Creating robots that can assist in farms and gardens can help reduce the mental and physical workload experienced by farm workers. We tackle the problem of object search in a farm environment, providing a method that allows a robot to semantically reason about the location of an unseen target object among a set of previously seen objects in the environment using a Large Language Model (LLM). We leverage object-to-object semantic relationships to plan a path through the environment that will allow us to accurately and efficiently locate our target object while also reducing the overall distance traveled, without needing high-level room or area-level semantic relationships. During our evaluations, we found that our method outperformed a current state-of-the-art baseline and our ablations. Our offline testing yielded an average path efficiency of 84%, reflecting how closely the predicted path aligns with the ideal path.

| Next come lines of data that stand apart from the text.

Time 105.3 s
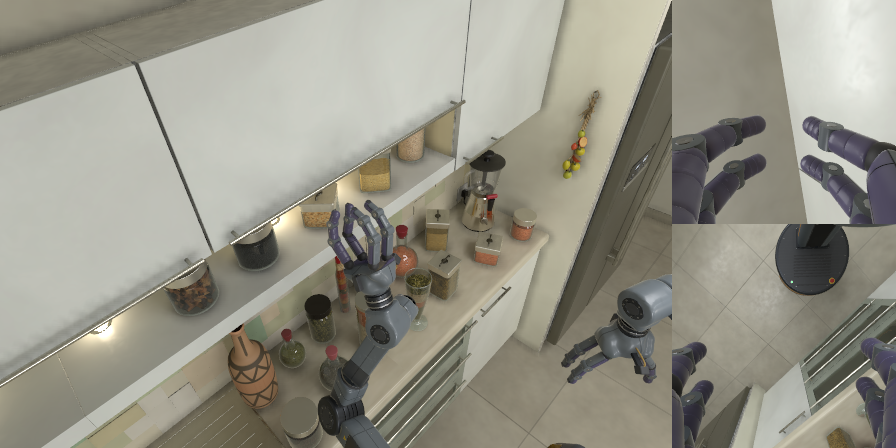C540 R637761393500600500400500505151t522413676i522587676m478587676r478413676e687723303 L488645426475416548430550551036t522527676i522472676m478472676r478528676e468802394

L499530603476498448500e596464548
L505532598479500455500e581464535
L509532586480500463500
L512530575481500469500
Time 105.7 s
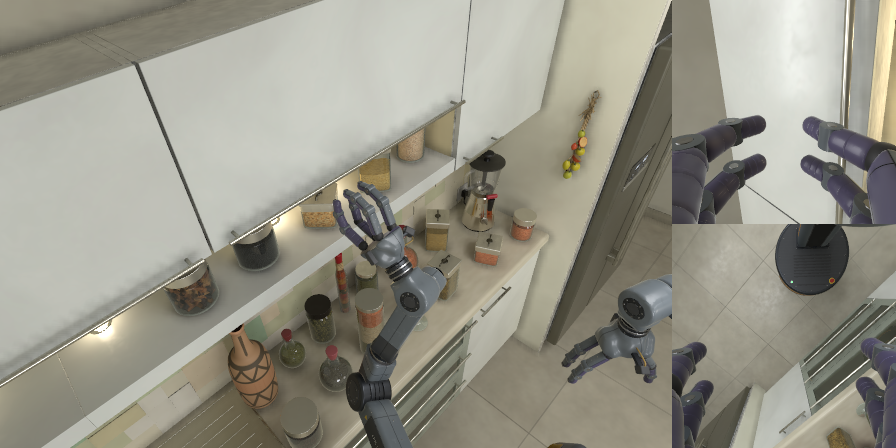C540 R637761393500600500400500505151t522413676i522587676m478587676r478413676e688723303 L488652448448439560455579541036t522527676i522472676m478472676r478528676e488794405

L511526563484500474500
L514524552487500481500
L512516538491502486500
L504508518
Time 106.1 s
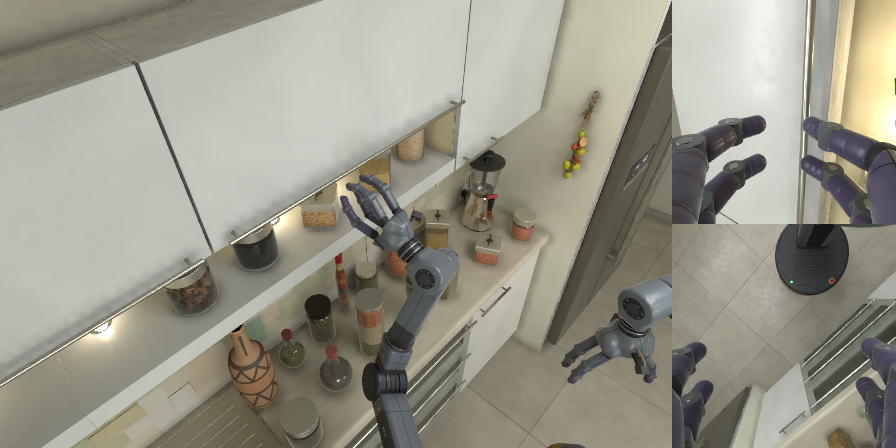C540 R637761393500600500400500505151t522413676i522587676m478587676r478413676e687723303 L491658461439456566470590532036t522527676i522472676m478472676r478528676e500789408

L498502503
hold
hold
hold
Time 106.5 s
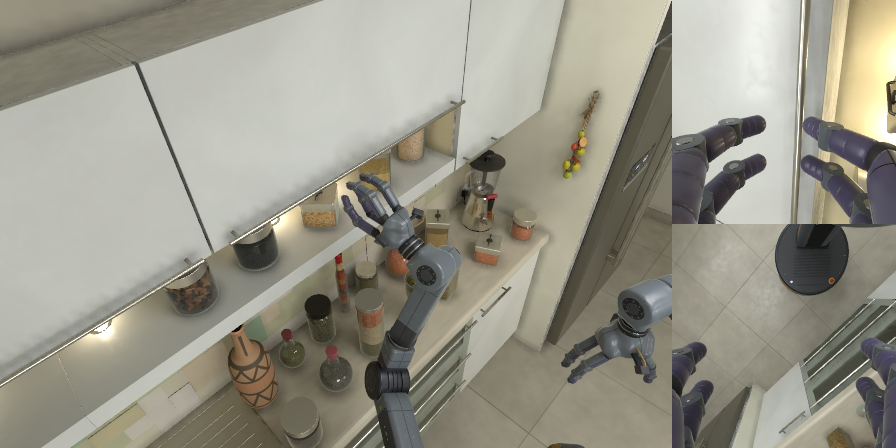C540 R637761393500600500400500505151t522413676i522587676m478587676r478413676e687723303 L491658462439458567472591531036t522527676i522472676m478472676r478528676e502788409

Upon deploying our system on the Boston Dynamics Spot robot in a real-world farm environment, we found that our system had a success rate of 80%, with a success weighted by path length of 0.67, which demonstrates a reasonable trade-off between task success and path efficiency under real-world conditions. The project website can be viewed at https://adi-balaji.github.io/losae/

Paper Structure

This paper contains 15 sections, 4 equations, 4 figures, 2 tables.

Figures (4)

  • Figure 1: LOSAE allows the robot to find an unseen object using previously seen objects as instruments of reasoning. Here, the robot can understand that a tool like a drill is most likely located near similar tools like a screwdriver, chisel or shovel
  • Figure 2: The robot is tasked with finding a target object $x_t$ based on a user query. The robot uses an LLM for semantic reasoning by generating a probability distribution $P$ based on the object-to-object relationships between a seen object $x_s$ in $X_s$ and the target object $x_t$. This distribution helps calculate waypoint scores $s(w_i)$ for each waypoint $w_i$. The robot plans a path through the waypoints according to the cost function $C$ that balances visiting high score waypoints and maintaining a short path length (see Methods for more details). The robot then navigates to a waypoint, inspects the objects around, and grasps the target if found; if not, it navigates to the next waypoint and continues the search.
  • Figure 3: Images from our custom YOLOv8 dataset showcasing the objects and environment we work with. Top left: farm cart, drill, and pliers by the field. Middle: watering can, hammer, water hose nozzle, and bolt cutters by the tool shelf and table in the tool storage. Bottom left: water tap, water pipe, hand rake and screwdriver by the water station. Bottom right: shovel and chisel.
  • Figure 4: Left: an instance of the robot correctly identifying the target object at the correct location. Right: an instance of a false positive. The robot correctly finds the watering can next to the water tap and water hose nozzle, but grasps the water tap due to perceptual errors.